GDPR vs DPDP Act: Key Differences Every Compliance Team Should Know

Two Frameworks, One Goal

The EU's General Data Protection Regulation (GDPR) and India's Digital Personal Data Protection Act 2023 (DPDP Act) both aim to protect individuals' right to control their personal data, but they take meaningfully different approaches to achieving that goal. For global organisations operating in both markets, understanding these differences is essential for avoiding compliance gaps and building programmes that satisfy both laws efficiently.

The GDPR, which came into force in 2018, is a comprehensive, principles-based regulation with detailed prescriptive requirements. The DPDP Act, while taking inspiration from GDPR and other global frameworks, makes deliberate choices to depart from the European model — particularly in its reliance on delegated rule-making by the Government of India.

Territorial Scope: Who Does Each Law Cover?

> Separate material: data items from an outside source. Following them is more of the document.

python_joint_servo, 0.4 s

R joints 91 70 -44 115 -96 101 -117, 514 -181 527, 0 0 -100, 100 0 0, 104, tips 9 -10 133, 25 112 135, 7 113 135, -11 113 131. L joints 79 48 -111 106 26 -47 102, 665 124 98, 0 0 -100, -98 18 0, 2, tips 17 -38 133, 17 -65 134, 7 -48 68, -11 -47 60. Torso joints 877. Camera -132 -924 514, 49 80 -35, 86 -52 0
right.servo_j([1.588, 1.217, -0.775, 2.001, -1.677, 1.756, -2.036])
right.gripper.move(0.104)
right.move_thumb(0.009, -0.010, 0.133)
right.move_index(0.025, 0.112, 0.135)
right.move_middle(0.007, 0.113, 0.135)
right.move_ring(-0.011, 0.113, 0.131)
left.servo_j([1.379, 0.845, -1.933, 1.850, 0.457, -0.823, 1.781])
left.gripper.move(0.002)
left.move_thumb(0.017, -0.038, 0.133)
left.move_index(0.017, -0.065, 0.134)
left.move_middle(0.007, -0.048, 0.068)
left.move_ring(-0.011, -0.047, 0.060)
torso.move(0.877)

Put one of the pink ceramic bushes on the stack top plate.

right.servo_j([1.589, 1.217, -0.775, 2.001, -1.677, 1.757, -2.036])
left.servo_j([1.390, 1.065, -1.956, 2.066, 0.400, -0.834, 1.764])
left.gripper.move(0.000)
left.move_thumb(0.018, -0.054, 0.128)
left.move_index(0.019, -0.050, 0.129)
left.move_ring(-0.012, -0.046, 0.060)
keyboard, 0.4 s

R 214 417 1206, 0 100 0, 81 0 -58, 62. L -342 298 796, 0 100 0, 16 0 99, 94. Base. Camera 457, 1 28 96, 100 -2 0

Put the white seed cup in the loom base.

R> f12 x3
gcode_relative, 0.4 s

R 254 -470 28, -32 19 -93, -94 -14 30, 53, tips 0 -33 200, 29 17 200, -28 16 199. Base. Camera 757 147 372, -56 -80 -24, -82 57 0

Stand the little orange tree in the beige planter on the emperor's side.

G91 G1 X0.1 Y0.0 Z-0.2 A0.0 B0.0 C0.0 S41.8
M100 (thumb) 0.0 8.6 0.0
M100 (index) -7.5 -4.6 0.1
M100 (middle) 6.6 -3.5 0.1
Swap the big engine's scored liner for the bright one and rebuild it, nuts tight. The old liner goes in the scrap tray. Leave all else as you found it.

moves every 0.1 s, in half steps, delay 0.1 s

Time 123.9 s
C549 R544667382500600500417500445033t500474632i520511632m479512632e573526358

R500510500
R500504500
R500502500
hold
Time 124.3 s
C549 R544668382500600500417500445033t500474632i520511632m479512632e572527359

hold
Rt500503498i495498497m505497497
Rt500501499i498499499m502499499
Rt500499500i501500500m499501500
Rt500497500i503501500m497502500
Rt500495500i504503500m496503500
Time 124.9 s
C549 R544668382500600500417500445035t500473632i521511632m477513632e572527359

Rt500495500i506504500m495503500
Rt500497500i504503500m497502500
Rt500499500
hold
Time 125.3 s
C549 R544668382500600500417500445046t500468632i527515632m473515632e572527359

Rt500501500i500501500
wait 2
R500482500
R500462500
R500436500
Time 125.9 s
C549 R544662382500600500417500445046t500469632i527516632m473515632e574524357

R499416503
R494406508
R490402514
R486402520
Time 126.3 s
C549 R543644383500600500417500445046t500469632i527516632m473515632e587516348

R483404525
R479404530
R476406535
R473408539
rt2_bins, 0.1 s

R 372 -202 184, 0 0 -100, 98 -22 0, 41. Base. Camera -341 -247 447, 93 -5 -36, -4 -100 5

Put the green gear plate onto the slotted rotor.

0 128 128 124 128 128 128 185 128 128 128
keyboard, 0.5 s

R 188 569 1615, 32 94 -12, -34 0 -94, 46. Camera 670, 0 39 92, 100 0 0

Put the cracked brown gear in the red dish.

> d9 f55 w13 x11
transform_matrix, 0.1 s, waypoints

GDPR applies to organisations established in the EU/EEA, and to organisations outside the EU that offer goods or services to EU residents or monitor their behaviour. The 'establishment' principle means a non-EU company with an EU office is covered regardless of where its data processing occurs.

The DPDP Act applies to the processing of digital personal data within India and — critically — to the processing of data of Indian residents by organisations outside India when it occurs in connection with an activity related to offering goods or services to Data Principals within India. Like GDPR, the DPDP Act has an extraterritorial reach that makes it relevant to any global business with Indian customers.

Lawful Basis for Processing: A Fundamental Divergence

This is arguably the most significant structural difference between the two regimes. GDPR provides six lawful bases for processing: consent, contract, legal obligation, vital interests, public task, and legitimate interests. The 'legitimate interests' basis is widely used in practice, allowing organisations to process data when their interests are balanced against the individual's rights.

The DPDP Act takes a different approach: it recognises consent as the primary lawful basis, supplemented by 'deemed consent' for a defined list of situations (including employment, medical emergencies, and legal proceedings). Critically, the DPDP Act does not include a general 'legitimate interests' basis. This means organisations that rely heavily on legitimate interests for analytics, fraud prevention, or direct marketing in their GDPR compliance programme must reassess those activities under DPDP.

Data Subject Rights: Coverage and Timelines

GDPR provides eight distinct data subject rights: access, rectification, erasure, restriction, portability, objection, rights related to automated decision-making, and the right not to be subject to profiling. These rights are detailed and come with specific timelines — generally 30 days for most requests, with a possible one-month extension for complex or numerous requests.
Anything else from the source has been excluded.